Cecilia Chiang

Cecilia Sun Yun Chiang (September 18, 1920 – October 28, 2020) was a Chinese-American restaurateur and chef. She is best known for founding and managing the Mandarin restaurant in San Francisco, California. She was a spy for the U.S. Office of Strategic Services during the Second World War.

About Cecilia Chiang in brief

Summary Cecilia ChiangCecilia Sun Yun Chiang (September 18, 1920 – October 28, 2020) was a Chinese-American restaurateur and chef. She is best known for founding and managing the Mandarin restaurant in San Francisco, California. Chiang is often credited with having introduced San Francisco and the United States to a more authentic version of Northern Chinese cuisine. She died of cancer in California in 2020, aged 98. She was a spy for the U.S. Office of Strategic Services during the Second World War. She and her husband escaped from China on the last flight from Shanghai during the Chinese Communist Revolution of 1949. She opened a Chinese restaurant, Forbidden City, which was successful with expatriates and local diners. In 1968 she relocated the restaurant to a 300-seat location in Ghelli Square, which required a multimillion-dollar investment.
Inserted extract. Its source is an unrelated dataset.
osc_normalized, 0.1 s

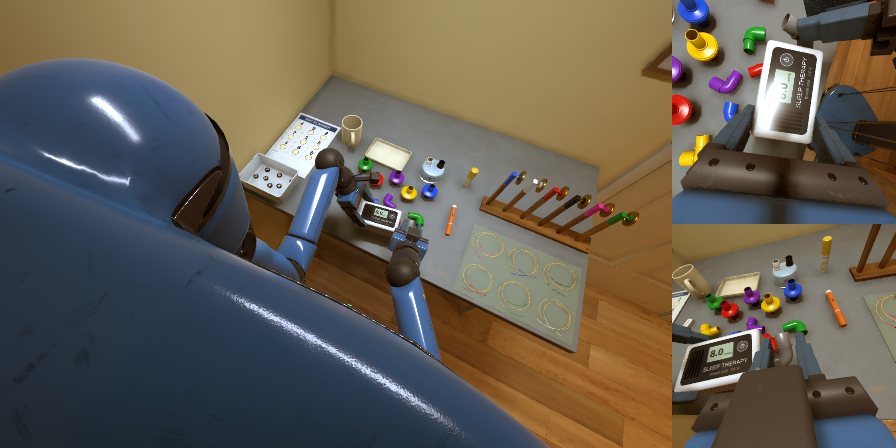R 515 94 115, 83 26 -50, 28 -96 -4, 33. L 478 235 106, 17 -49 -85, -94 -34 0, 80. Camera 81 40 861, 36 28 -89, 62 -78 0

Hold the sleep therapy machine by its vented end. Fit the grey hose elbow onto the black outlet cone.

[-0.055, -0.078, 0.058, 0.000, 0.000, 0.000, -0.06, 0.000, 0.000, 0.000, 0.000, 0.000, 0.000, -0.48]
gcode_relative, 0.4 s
In the late 1970s Chiang opened a second Mandarin in Beverly Hills, California in 1975. She sold the Mandarin in 1991, and it closed in 2006 and it was reopened as a restaurant by Sonoma Sonoma in 2011. She passed away in California on October 28th, 2020, at the age of 98. Her funeral was held at the San Francisco Chinese Club in San Diego, California, on October 29th. She will be buried in a private ceremony at a plot of land she had donated to the city’s Chinese Museum. Her husband was a former economics professor at Fu Jen Catholic University, and by then a successful local businessman.